- Episode no.: Season 8 Episode 11
- Directed by: John Putch
- Written by: Kevin Biegel
- Production code: 712
- Original air date: March 18, 2009

Guest appearances
- Josh Elliott as Himself; Hannah Storm as Herself; Tim DeKay as Rich Hill; Robert Maschio as Dr. Todd Quinlan; Christa Miller as Jordan Sullivan; Phoebe Dorin as Mrs. Jensen; Kit Pongetti as Ladinia "Lady" Williams; Robert Clendenin as Dr. Paul Zeltzer;

Episode chronology
| ← Previous "My Comedy Show" | Next → "Their Story II" |
- Scrubs season 8

= My Nah Nah Nah =

"My Nah Nah Nah" is the eleventh episode of the eighth season and 161st overall episode of the American television sitcom Scrubs. Written by Kevin Biegel and directed by John Putch, it originally aired on March 18, 2009 on ABC.

== Plot ==
Turk hears about a risky therapeutic hypothermia procedure while watching SportsCenter, and he considers using it in an attempt to restore a paralyzed teenager's ability to walk. When he asks Carla for advice, she tells him to do what he would do if the patient were one of their children. Turk administers the treatment and later the patient moves his index finger, indicating that the treatment has worked, and Carla is proud of him, despite her anger after finding out Turk learned about the treatment from SportsCenter.

Jordan gets mad at Dr.
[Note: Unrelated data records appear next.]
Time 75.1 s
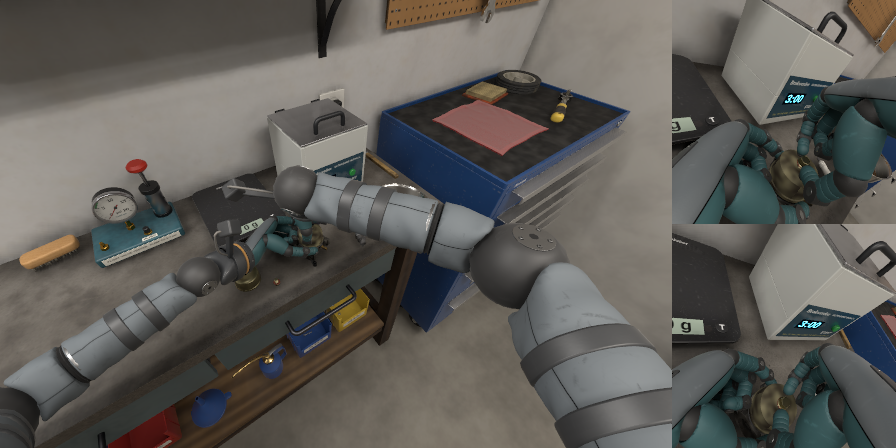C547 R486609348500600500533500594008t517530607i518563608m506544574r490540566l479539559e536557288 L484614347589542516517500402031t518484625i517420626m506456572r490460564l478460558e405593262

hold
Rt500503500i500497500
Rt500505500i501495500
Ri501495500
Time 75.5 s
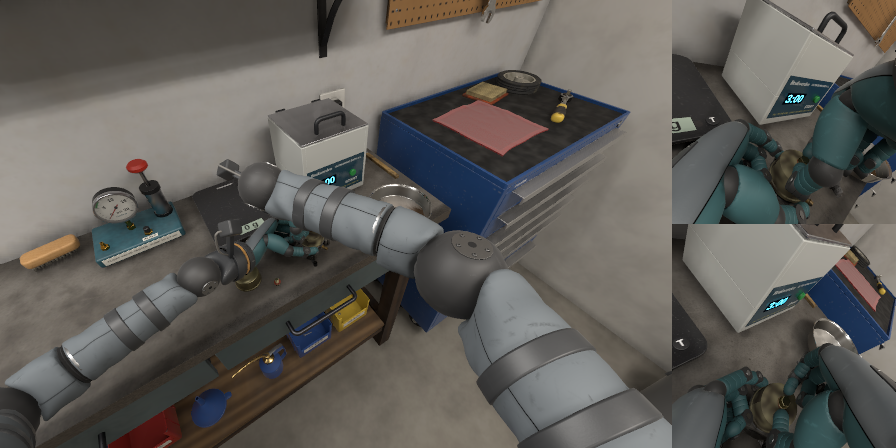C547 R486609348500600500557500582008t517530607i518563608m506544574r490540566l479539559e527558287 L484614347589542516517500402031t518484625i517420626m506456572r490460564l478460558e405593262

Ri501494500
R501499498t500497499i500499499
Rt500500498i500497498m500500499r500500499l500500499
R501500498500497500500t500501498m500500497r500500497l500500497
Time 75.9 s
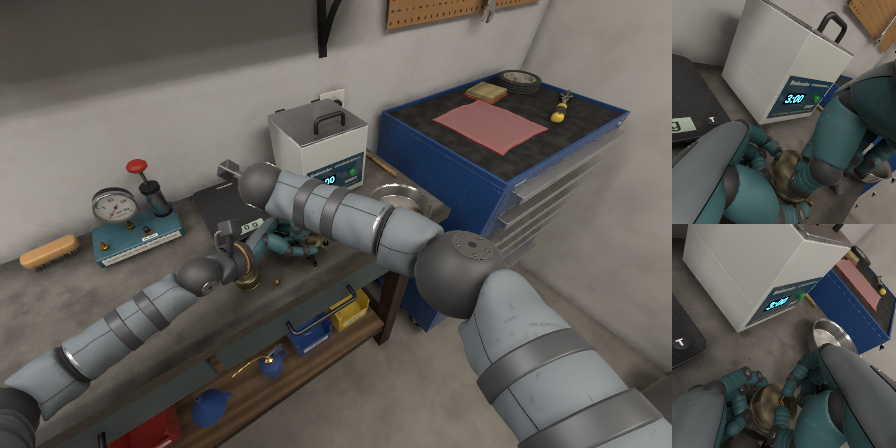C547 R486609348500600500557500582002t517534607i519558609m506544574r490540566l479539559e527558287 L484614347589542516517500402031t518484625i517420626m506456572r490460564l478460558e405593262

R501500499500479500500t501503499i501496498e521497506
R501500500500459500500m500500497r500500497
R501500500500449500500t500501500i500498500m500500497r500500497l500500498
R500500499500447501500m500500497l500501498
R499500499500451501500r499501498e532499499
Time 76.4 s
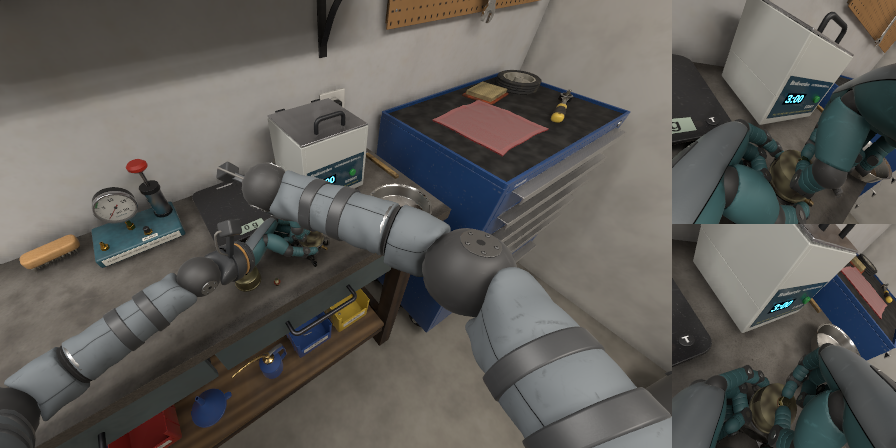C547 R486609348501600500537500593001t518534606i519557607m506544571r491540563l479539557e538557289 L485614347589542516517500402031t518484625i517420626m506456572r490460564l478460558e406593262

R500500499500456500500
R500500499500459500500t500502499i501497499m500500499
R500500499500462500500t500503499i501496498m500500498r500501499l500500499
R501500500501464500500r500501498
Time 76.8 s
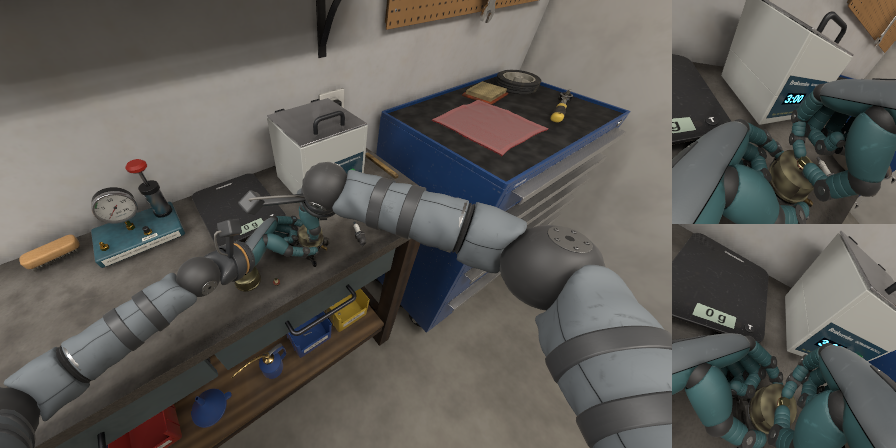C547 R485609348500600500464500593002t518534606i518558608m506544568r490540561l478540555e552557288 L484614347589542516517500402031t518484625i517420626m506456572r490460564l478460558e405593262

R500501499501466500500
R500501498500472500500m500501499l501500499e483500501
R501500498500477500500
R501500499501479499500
Cox when he wears their wedding ring while Lady refuses to hold Janitor's hand, and this upsets and confuses the Janitor, to the amusement of J.D. Janitor begins avoiding Lady, fearing that she plans to break up with him. Elliot offers unsolicited advice to both Jordan and the Janitor, telling them not to be afraid of being vulnerable. Janitor sits down to talk with Lady, and is surprised to learn that Lady is simply a germophobe; Janitor learns that it can be fun to "steer" Lady away from germs with an affectionate hand on her shoulder. Jordan begins wearing her wedding ring as well, but forbids Dr. Cox to discuss it.

==Production==
According to Bill Lawrence, this episode reused some material of the never shown and only partly produced episode from season seven, "My Commitment", mainly that of Turk and SportsCenter, which was shot during the 2007–2008 Writers Guild of America strike.

During the end credits, Dr. Cox hurls J.D. onto a hospital bed, and claims that it is "Involuntary Luge". This can also be found on the Season 5 DVD set, on the first DVD, as a hidden extra.

==Reception==
The TV Critic commented that this episode featured lazy writing and poor comedy, particularly since it did not feature the new interns, who "really gave this show a new lease of life", and also noted that as the finale approaches the stories become happier and happier.

Alan Sepinwall of The Star-Ledger also noted that he found himself wishing for some of the absent recurring characters and said this episode felt like the "flattest episode of the season".

Seth Amitin of IGN believed that Scrubs took its tie-in with SportsCenter too far, saying that it felt as though Scrubs was trying too hard to appease their new channel. However, he felt this led to an interesting episode, which ended on a hopeful note, which, Amitin added, he hopes the series as a whole will do.